More noise than signal

Street Fighter

Republished from the show notes of my other site, Fuds on Film.

First up, the treatment of Capcom’s tremendously popular, genre-defining punchy-kicky game Street Fighter. It takes a very loose cue from Super Street Fighter 2, albeit with a bunch of wildly redesigned character motivations and roles, putting them into an action adventure framework that, very much unlike the game, has an actual rudimentary plot to it. Which may or may not be a positive.

Jean-Claude Van Damme takes the mantle of Colonel Guile, leader of an Allied Nations task force entering the civil war-torn region of Shadaloo, where the forces of self-proclaimed General Bison (Raul Julia) have taken control. Leading lights amongst Guile’s forces are Cammy (Kylie Minogue), T. Hawk (Gregg Rainwate) and of course Captain Sawada (Kenya Sawada), who I’m sure you remember from… the video game adaptation of this movie adaptation of the video game? MYHEADASPLODE.

Team Evil includes Bison’s goons, Zangief (Andrew Bryniarski) and Dee Jay (Miguel A. Núñez Jr.), and he’s also forcing Doctor Dhalsim (Roshan Seth) to perform brainwashing and mutation experiments on Guile’s best mate Carlos Blanka (Robert Mammone) in the hopes of creating a perfect genetic soldier, Blanka being one of the hostages taken by Bison as he demands a $20 billion ransom, which prompted Guile’s dispatch to the region.

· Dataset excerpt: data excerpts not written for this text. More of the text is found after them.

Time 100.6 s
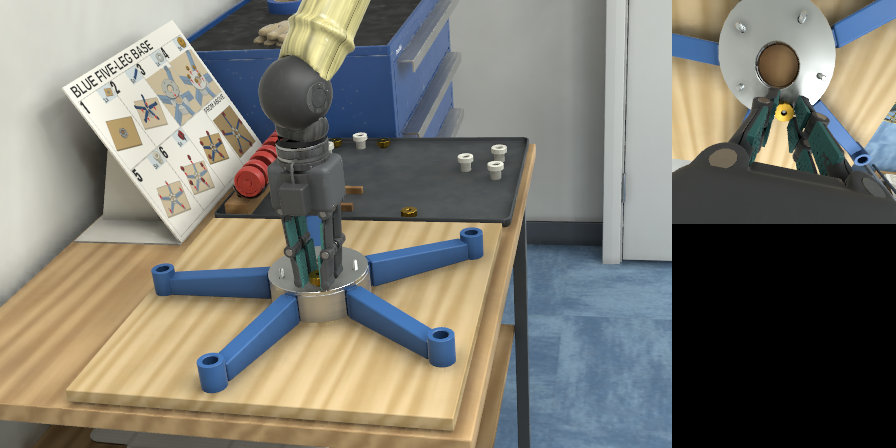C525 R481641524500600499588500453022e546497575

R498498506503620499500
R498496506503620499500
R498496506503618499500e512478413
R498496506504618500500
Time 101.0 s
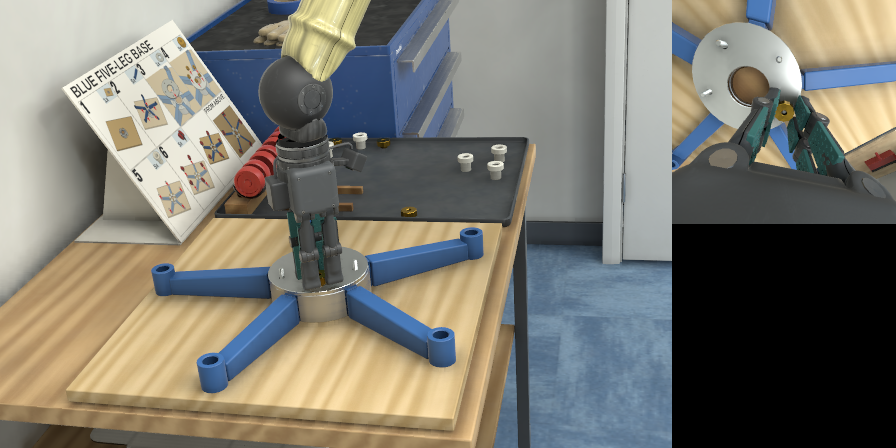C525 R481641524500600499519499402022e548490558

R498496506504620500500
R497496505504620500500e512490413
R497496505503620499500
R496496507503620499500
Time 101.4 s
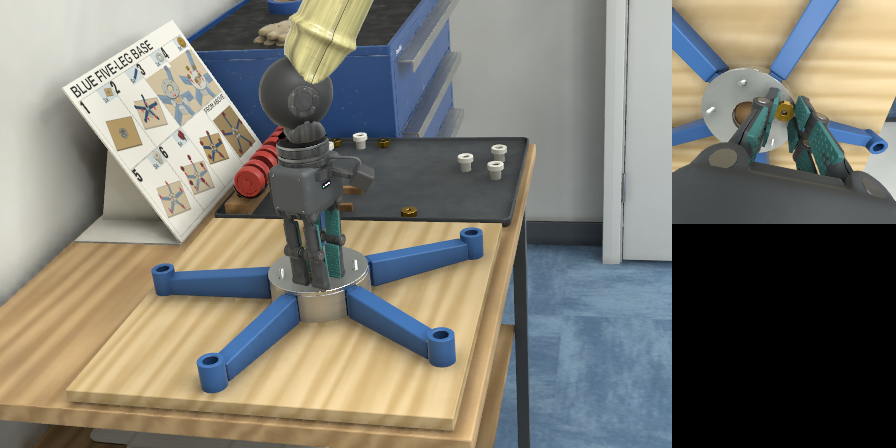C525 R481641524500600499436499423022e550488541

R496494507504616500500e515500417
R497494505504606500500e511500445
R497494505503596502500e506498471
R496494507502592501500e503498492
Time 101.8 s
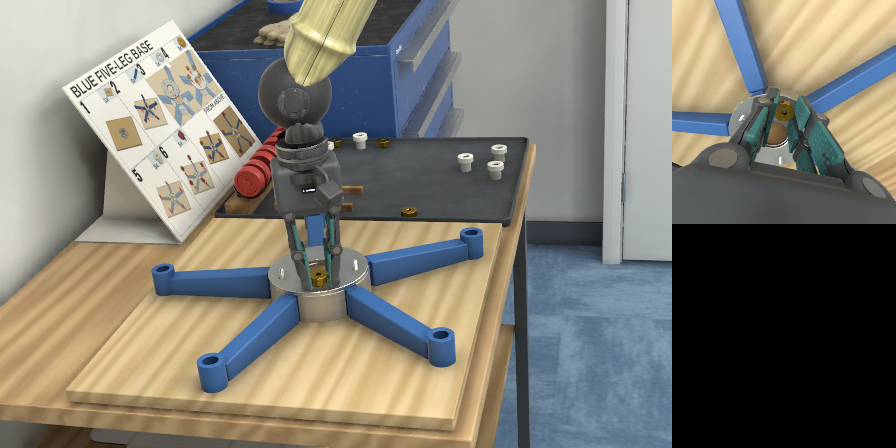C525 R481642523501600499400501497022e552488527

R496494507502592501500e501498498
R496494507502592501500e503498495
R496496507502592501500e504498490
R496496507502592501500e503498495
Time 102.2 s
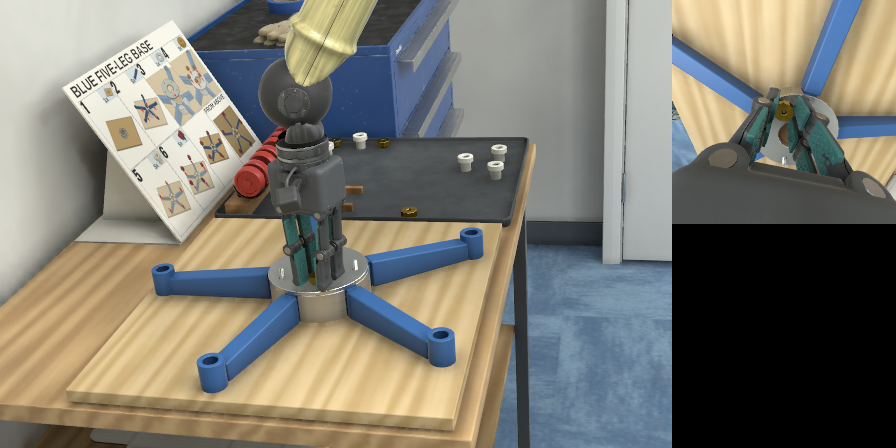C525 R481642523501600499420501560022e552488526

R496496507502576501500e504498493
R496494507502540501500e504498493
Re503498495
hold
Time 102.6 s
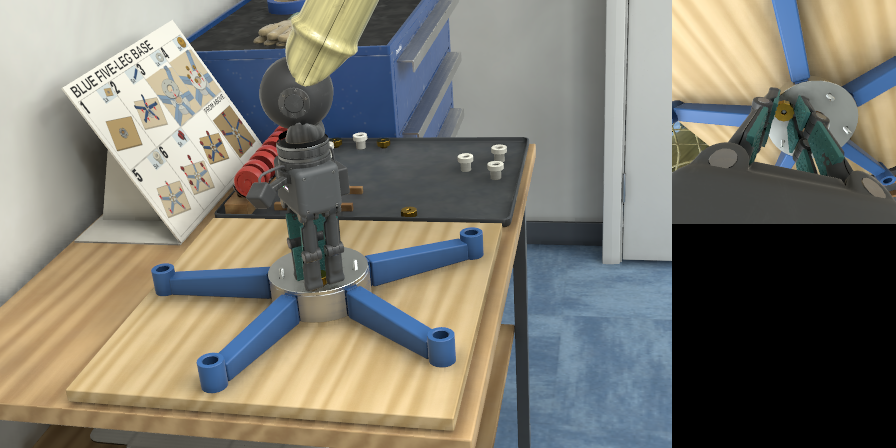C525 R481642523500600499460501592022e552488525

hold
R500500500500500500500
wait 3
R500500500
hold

In the middle of this are Ken (Damian Chapa) and Ryu (Byron Mann), trying and failing to swindle gunrunner Sagat (Wes Studi) and his be-clawed goon Vega (Jay Tavare) before Guile arrests them all, seemingly on a whim, but leveraged into a plot to help locate Bison and infiltrate Ryu and Ken into Bison’s inner circle.

Rounding out the character roster, we have news reporter Chun-Li (Ming-Na Wen), her cameraman and sound guy, I guess, E. Honda (Peter Tuiasosopo), and Balrog (the improbably named Grand L. Bush), with their own reasons for revenge on Bison who interject themselves into proceedings, because, well, why not. It’s not like this movie is going for subtlety.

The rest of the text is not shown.